I thought of reaching under his shirt, to feel the heated skin of his chest, imagining what he might feel like.

But before I could, he disengaged. “Go to bed now, lass. We’ve a long day of travel tomorrow and the next day. You’ll be riding with your sisters in their carriage. I’ll be taking my own horse to ride alongside the guards. Tonight I need to write a letter to my brother.”

“Tonight?” I asked, feeling disappointed not only by his abrupt shift from tender and communicative to once again fierce and war-minded.

But his manner had changed, as though he was wary of frightening me.

Now that he knew of my less-than-idyllic upbringing, he had reason to tread more carefully.

And I appreciated this sensitivity greatly, even if I had newfound reasons to challenge it.

“Aye. I have a bad feeling about this run-in with Campbell. That he has it in his mind to seek out commissions so deep into the territories of clans that are clearly against his cause is not only irritating, ’tis dangerous.

He wouldn’t do such a thing if he didn’t have a lead of some kind, or an invitation.

I can’t help wondering if your Morrison clan might be harboring a rebel. ”

The thought was disturbing to me, aye, but I had very little exposure to the ways and means of my father’s army.

If there were traitors within my father’s ranks, I would likely be one of the last to know about it.

My husband seemed thoroughly aware of this, and didn’t ask me for information either way.

“I wouldn’t know,” I said. “But there’s discontent in the clan, in general.

My father’s illness has taken its toll.”

“More likely it’s his methods that have taken their toll,” Kade said. “He’s overly harsh in his approach, I’ve heard it said.
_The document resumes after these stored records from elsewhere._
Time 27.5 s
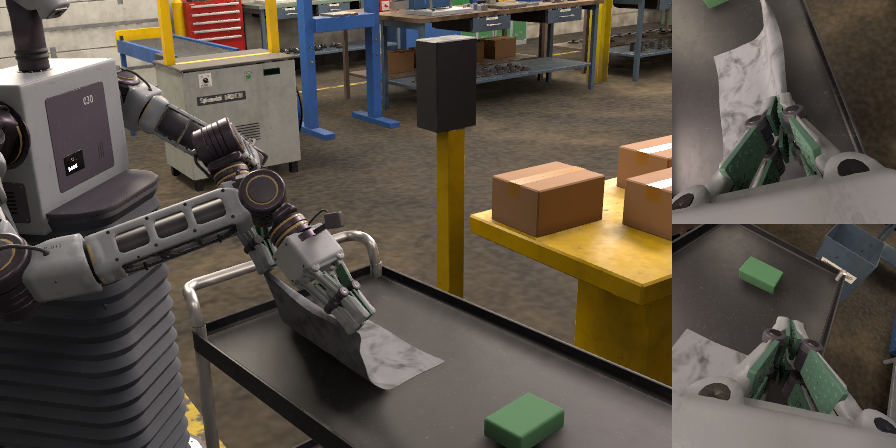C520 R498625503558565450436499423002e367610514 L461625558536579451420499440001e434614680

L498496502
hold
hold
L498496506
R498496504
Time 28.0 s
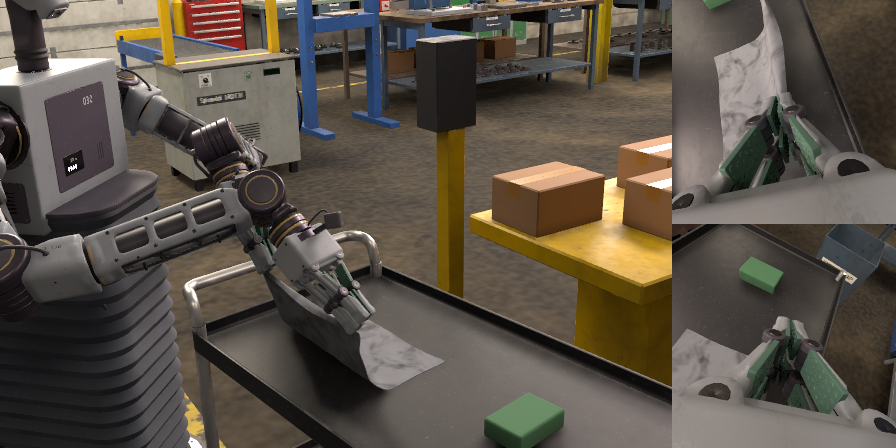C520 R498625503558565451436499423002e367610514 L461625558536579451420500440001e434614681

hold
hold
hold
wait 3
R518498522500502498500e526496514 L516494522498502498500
Loyalty is not inspired by tyranny. No one wants to be dictated to without some degree of fairness.”

“Nay,” I agreed. It was true I’d attempted to flee my own clan myself—or more specifically, the dictates of my own father—and for that exact reason.

And I was momentarily shaken by my husband’s words.

I knew that the Mackenzies were known for their honor, the fairness with which their clan was ruled, their military prowess.

Before, I had thought these traits, in a husband, would only serve to make my enslavement to such a man even more extreme.

Honor might mean my wifely duties—whatever they might be—would be extensive and strictly enforced.

Fairness in the training yards had never, I knew, translated to fairness in the bedchambers.

And as for military prowess: that characteristic had been the most worrisome of all; a man who was skilled in war would likely be one who was so fueled by battle that he would bring all his rough, dirty, violent demands into his marriage bed.